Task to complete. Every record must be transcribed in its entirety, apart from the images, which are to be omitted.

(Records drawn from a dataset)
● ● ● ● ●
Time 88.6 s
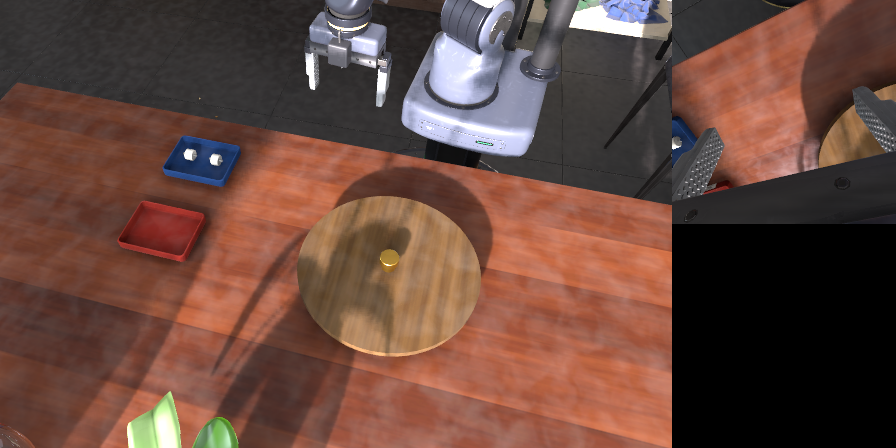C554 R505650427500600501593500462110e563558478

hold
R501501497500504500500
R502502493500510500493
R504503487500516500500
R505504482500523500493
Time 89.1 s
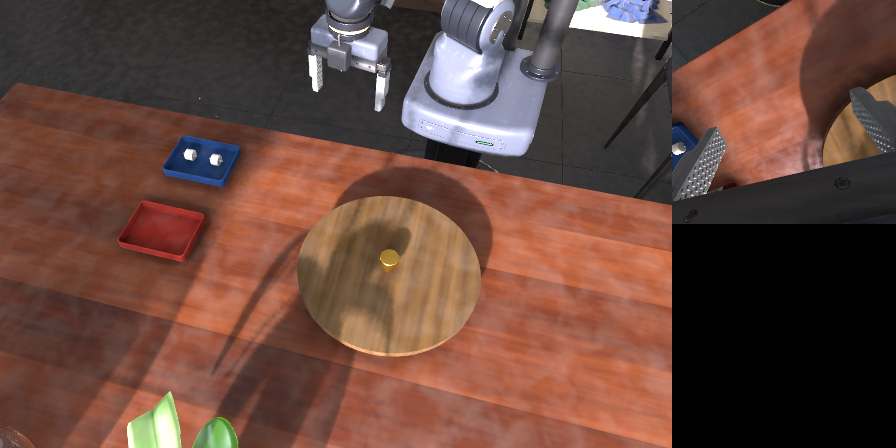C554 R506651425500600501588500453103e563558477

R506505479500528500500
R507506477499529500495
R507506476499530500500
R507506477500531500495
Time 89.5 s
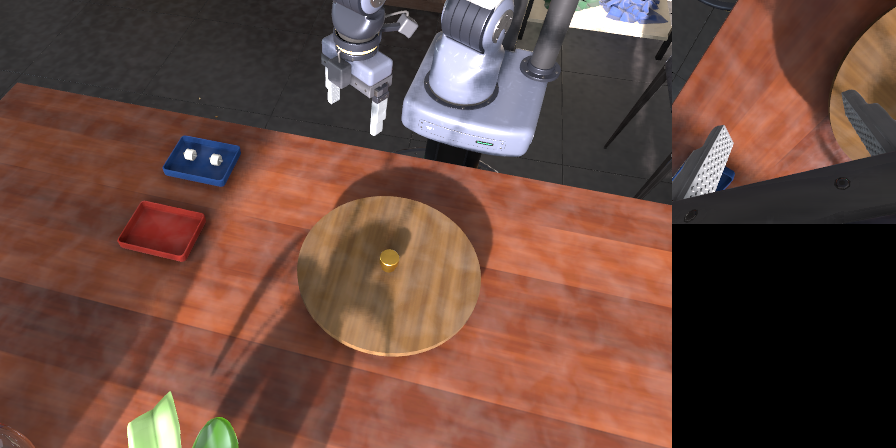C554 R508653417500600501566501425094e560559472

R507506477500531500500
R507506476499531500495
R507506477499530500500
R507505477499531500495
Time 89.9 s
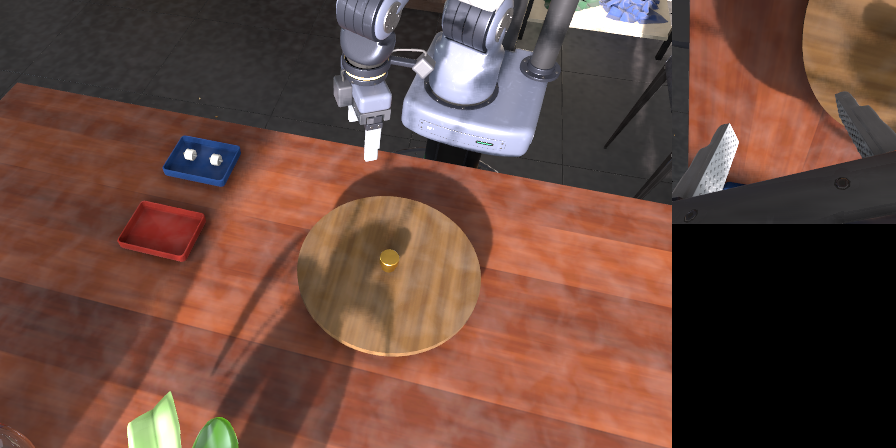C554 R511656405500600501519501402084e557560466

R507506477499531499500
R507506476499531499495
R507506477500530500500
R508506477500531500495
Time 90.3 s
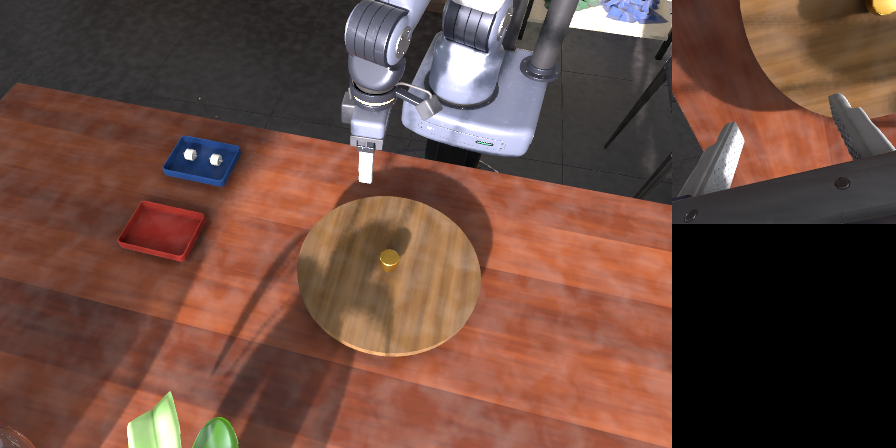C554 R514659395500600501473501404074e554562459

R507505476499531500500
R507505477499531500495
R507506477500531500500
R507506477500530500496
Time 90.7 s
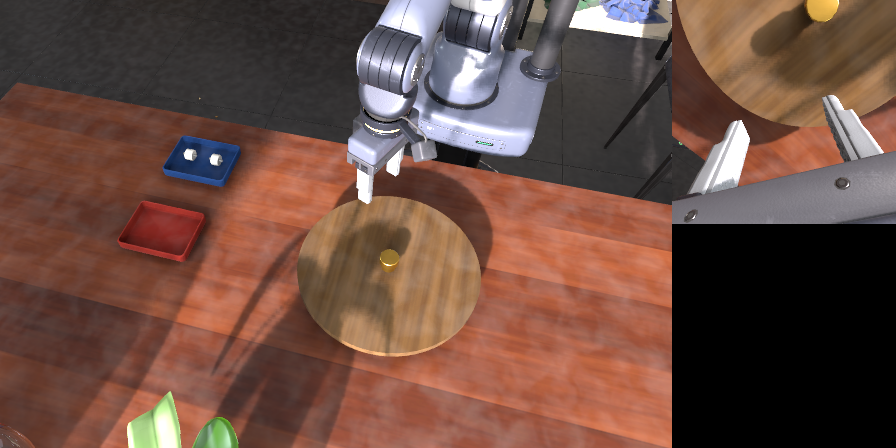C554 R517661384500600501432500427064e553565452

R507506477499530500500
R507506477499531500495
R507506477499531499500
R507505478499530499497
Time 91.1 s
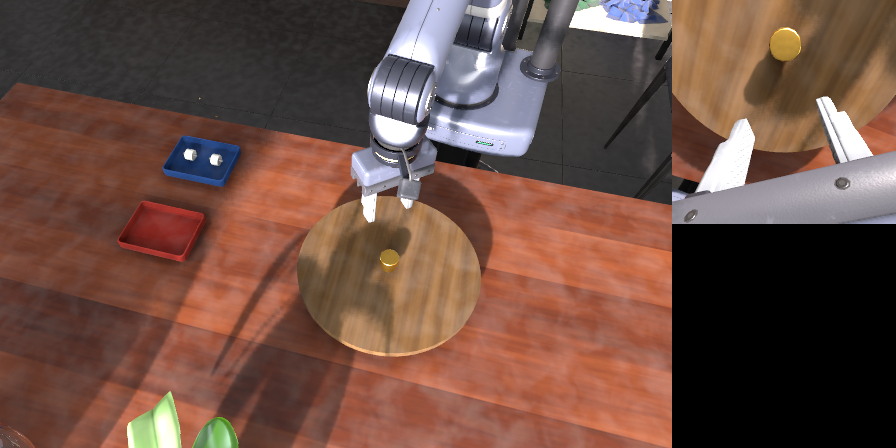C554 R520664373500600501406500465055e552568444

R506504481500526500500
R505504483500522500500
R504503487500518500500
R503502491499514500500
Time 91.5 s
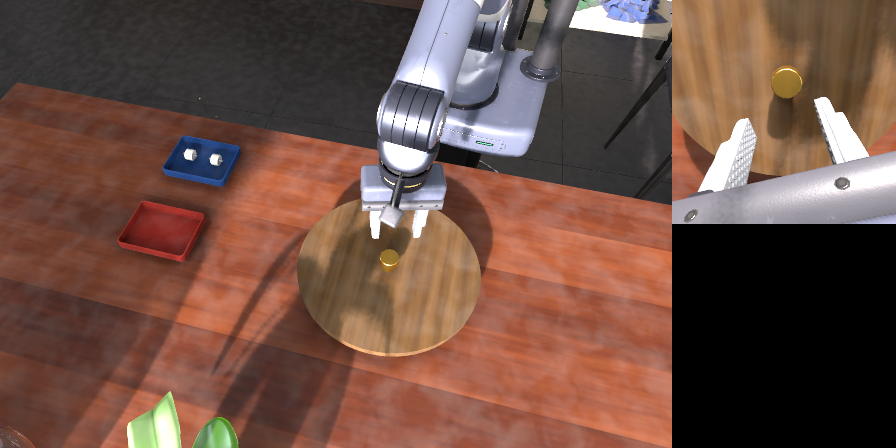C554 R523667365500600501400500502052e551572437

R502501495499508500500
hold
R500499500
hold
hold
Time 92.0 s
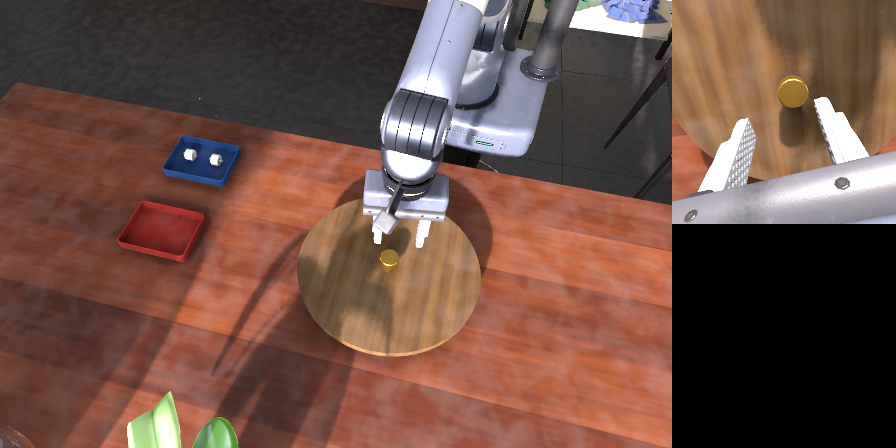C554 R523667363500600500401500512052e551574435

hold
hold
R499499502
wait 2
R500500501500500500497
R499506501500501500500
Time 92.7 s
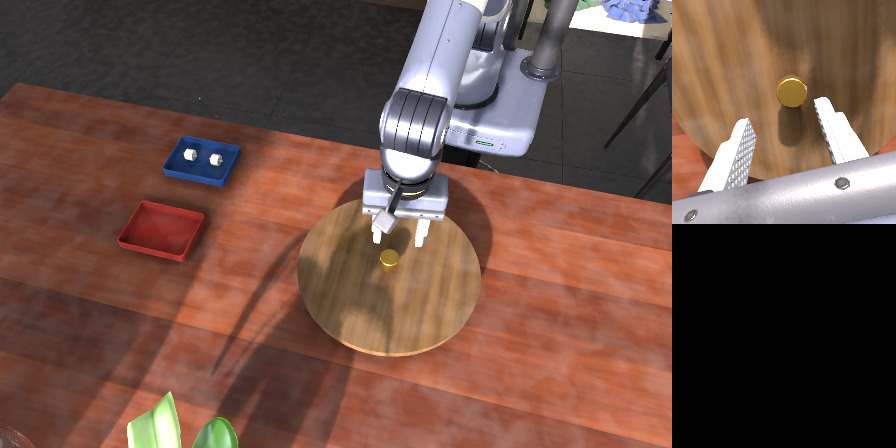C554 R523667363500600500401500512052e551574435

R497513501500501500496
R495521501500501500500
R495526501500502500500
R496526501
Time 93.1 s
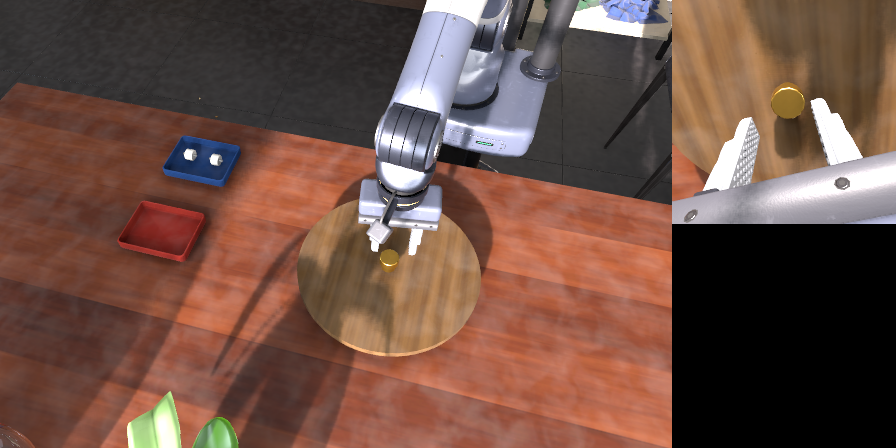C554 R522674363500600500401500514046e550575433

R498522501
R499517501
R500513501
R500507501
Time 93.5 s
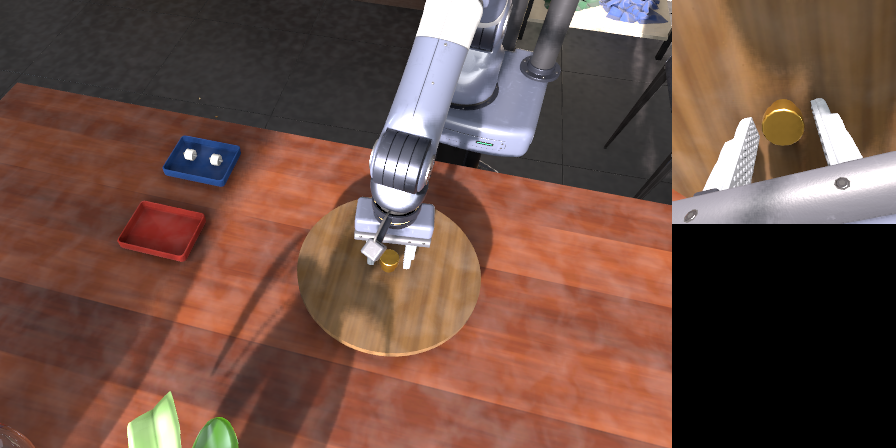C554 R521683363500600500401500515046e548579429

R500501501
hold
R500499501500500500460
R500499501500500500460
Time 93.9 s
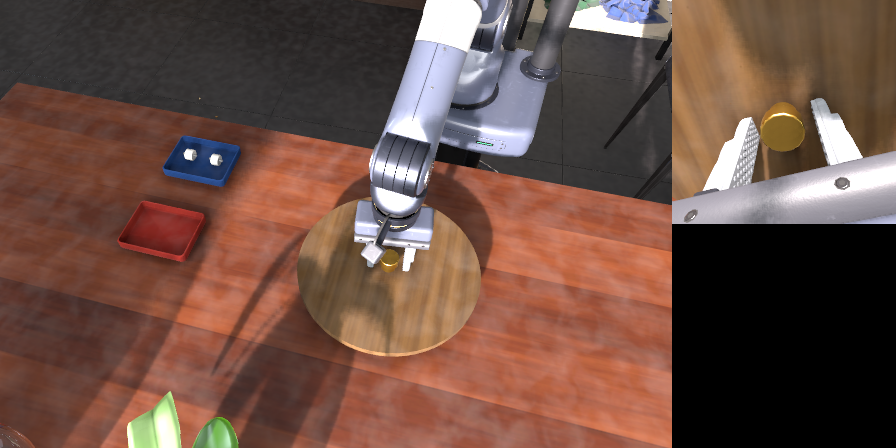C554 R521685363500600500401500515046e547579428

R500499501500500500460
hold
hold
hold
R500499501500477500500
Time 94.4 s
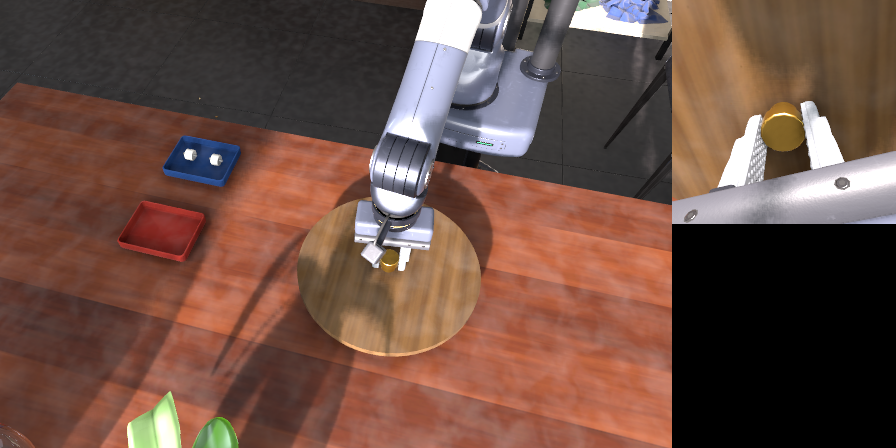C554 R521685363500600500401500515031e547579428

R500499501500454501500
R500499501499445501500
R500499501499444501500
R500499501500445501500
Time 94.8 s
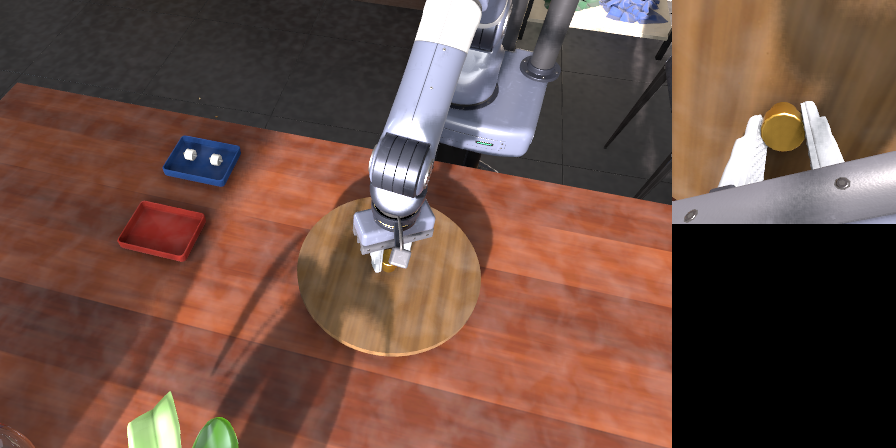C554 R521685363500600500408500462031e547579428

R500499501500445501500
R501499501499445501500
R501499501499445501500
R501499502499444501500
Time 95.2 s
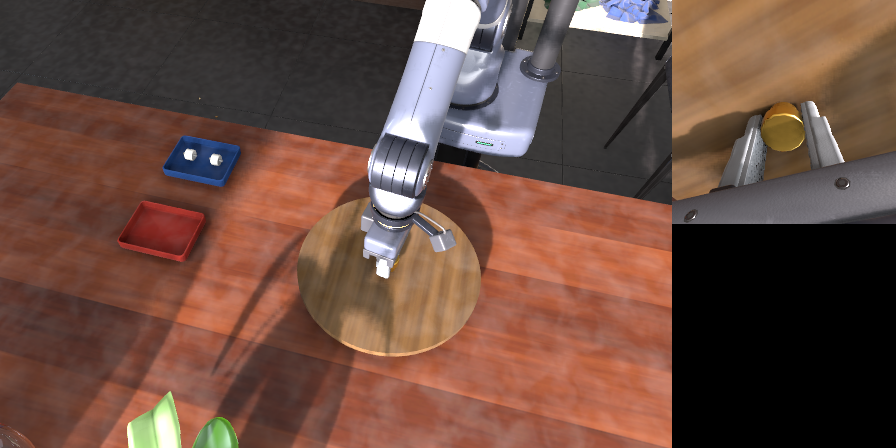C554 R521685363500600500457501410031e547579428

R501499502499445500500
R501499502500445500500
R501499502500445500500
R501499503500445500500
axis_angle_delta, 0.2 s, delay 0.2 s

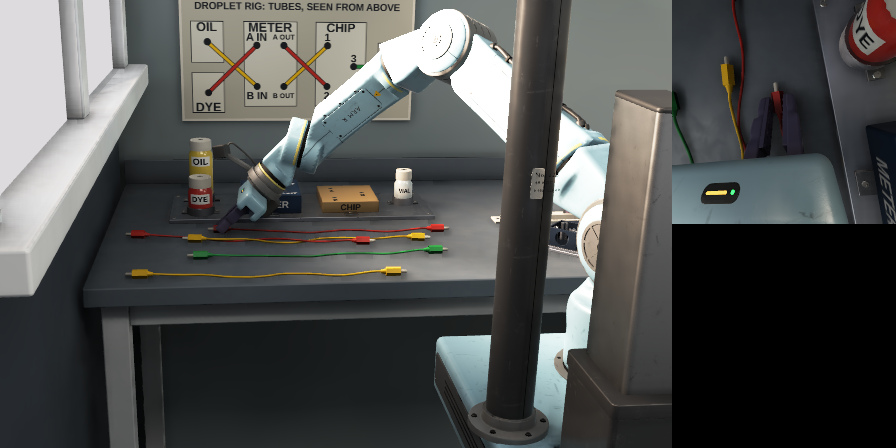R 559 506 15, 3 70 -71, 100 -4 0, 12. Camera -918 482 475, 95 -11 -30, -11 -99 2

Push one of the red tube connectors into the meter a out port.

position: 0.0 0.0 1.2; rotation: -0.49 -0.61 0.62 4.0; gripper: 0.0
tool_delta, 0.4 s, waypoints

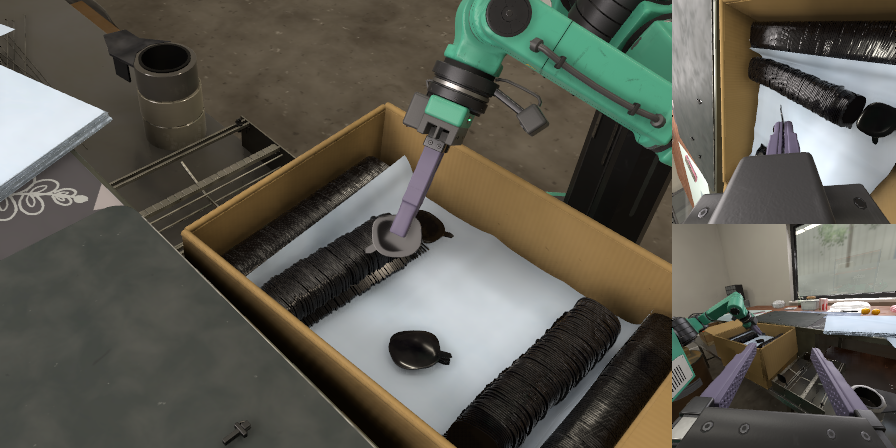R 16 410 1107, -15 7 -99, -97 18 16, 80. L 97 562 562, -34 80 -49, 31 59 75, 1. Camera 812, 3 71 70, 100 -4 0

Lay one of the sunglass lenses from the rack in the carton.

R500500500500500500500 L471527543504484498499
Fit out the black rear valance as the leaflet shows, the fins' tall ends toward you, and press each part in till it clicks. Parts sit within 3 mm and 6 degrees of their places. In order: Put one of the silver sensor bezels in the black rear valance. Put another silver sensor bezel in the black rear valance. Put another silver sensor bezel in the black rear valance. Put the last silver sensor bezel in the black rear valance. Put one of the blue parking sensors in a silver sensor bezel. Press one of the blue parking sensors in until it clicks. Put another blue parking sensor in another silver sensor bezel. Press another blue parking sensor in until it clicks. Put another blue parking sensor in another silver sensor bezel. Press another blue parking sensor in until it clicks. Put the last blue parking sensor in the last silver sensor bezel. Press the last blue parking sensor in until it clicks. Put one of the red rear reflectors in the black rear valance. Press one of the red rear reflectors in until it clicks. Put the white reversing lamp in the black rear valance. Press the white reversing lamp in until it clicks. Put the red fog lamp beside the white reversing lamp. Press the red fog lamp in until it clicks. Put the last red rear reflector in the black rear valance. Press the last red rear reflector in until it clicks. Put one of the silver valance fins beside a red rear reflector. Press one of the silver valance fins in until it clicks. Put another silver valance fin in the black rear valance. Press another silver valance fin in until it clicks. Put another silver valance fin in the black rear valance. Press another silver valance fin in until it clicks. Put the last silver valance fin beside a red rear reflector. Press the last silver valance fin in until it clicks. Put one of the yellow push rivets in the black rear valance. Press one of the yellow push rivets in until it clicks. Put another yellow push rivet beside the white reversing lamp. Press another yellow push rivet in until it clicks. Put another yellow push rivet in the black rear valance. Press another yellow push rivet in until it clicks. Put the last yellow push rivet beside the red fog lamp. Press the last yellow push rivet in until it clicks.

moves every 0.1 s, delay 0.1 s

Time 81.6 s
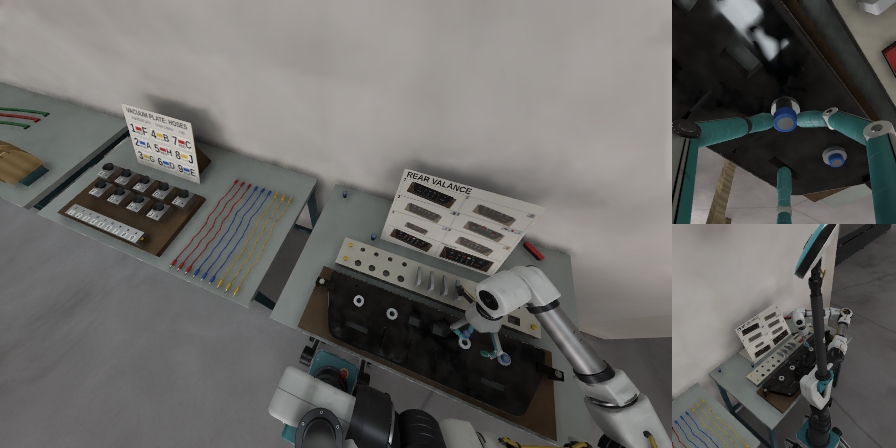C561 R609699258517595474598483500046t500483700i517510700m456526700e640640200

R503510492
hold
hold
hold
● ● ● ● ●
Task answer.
Time 88.6 s
C554 R505650427500600501593500462110e563558478

hold
R501501497500504500500
R502502493500510500493
R504503487500516500500
R505504482500523500493
Time 89.1 s
C554 R506651425500600501588500453103e563558477

R506505479500528500500
R507506477499529500495
R507506476499530500500
R507506477500531500495
Time 89.5 s
C554 R508653417500600501566501425094e560559472

R507506477500531500500
R507506476499531500495
R507506477499530500500
R507505477499531500495
Time 89.9 s
C554 R511656405500600501519501402084e557560466

R507506477499531499500
R507506476499531499495
R507506477500530500500
R508506477500531500495
Time 90.3 s
C554 R514659395500600501473501404074e554562459

R507505476499531500500
R507505477499531500495
R507506477500531500500
R507506477500530500496
Time 90.7 s
C554 R517661384500600501432500427064e553565452

R507506477499530500500
R507506477499531500495
R507506477499531499500
R507505478499530499497
Time 91.1 s
C554 R520664373500600501406500465055e552568444

R506504481500526500500
R505504483500522500500
R504503487500518500500
R503502491499514500500
Time 91.5 s
C554 R523667365500600501400500502052e551572437

R502501495499508500500
hold
R500499500
hold
hold
Time 92.0 s
C554 R523667363500600500401500512052e551574435

hold
hold
R499499502
wait 2
R500500501500500500497
R499506501500501500500
Time 92.7 s
C554 R523667363500600500401500512052e551574435

R497513501500501500496
R495521501500501500500
R495526501500502500500
R496526501
Time 93.1 s
C554 R522674363500600500401500514046e550575433

R498522501
R499517501
R500513501
R500507501
Time 93.5 s
C554 R521683363500600500401500515046e548579429

R500501501
hold
R500499501500500500460
R500499501500500500460
Time 93.9 s
C554 R521685363500600500401500515046e547579428

R500499501500500500460
hold
hold
hold
R500499501500477500500
Time 94.4 s
C554 R521685363500600500401500515031e547579428

R500499501500454501500
R500499501499445501500
R500499501499444501500
R500499501500445501500
Time 94.8 s
C554 R521685363500600500408500462031e547579428

R500499501500445501500
R501499501499445501500
R501499501499445501500
R501499502499444501500
Time 95.2 s
C554 R521685363500600500457501410031e547579428

R501499502499445500500
R501499502500445500500
R501499502500445500500
R501499503500445500500
axis_angle_delta, 0.2 s, delay 0.2 s

R 559 506 15, 3 70 -71, 100 -4 0, 12. Camera -918 482 475, 95 -11 -30, -11 -99 2

Push one of the red tube connectors into the meter a out port.

position: 0.0 0.0 1.2; rotation: -0.49 -0.61 0.62 4.0; gripper: 0.0
tool_delta, 0.4 s, waypoints

R 16 410 1107, -15 7 -99, -97 18 16, 80. L 97 562 562, -34 80 -49, 31 59 75, 1. Camera 812, 3 71 70, 100 -4 0

Lay one of the sunglass lenses from the rack in the carton.

R500500500500500500500 L471527543504484498499
Fit out the black rear valance as the leaflet shows, the fins' tall ends toward you, and press each part in till it clicks. Parts sit within 3 mm and 6 degrees of their places. In order: Put one of the silver sensor bezels in the black rear valance. Put another silver sensor bezel in the black rear valance. Put another silver sensor bezel in the black rear valance. Put the last silver sensor bezel in the black rear valance. Put one of the blue parking sensors in a silver sensor bezel. Press one of the blue parking sensors in until it clicks. Put another blue parking sensor in another silver sensor bezel. Press another blue parking sensor in until it clicks. Put another blue parking sensor in another silver sensor bezel. Press another blue parking sensor in until it clicks. Put the last blue parking sensor in the last silver sensor bezel. Press the last blue parking sensor in until it clicks. Put one of the red rear reflectors in the black rear valance. Press one of the red rear reflectors in until it clicks. Put the white reversing lamp in the black rear valance. Press the white reversing lamp in until it clicks. Put the red fog lamp beside the white reversing lamp. Press the red fog lamp in until it clicks. Put the last red rear reflector in the black rear valance. Press the last red rear reflector in until it clicks. Put one of the silver valance fins beside a red rear reflector. Press one of the silver valance fins in until it clicks. Put another silver valance fin in the black rear valance. Press another silver valance fin in until it clicks. Put another silver valance fin in the black rear valance. Press another silver valance fin in until it clicks. Put the last silver valance fin beside a red rear reflector. Press the last silver valance fin in until it clicks. Put one of the yellow push rivets in the black rear valance. Press one of the yellow push rivets in until it clicks. Put another yellow push rivet beside the white reversing lamp. Press another yellow push rivet in until it clicks. Put another yellow push rivet in the black rear valance. Press another yellow push rivet in until it clicks. Put the last yellow push rivet beside the red fog lamp. Press the last yellow push rivet in until it clicks.

moves every 0.1 s, delay 0.1 s

Time 81.6 s
C561 R609699258517595474598483500046t500483700i517510700m456526700e640640200

R503510492
hold
hold
hold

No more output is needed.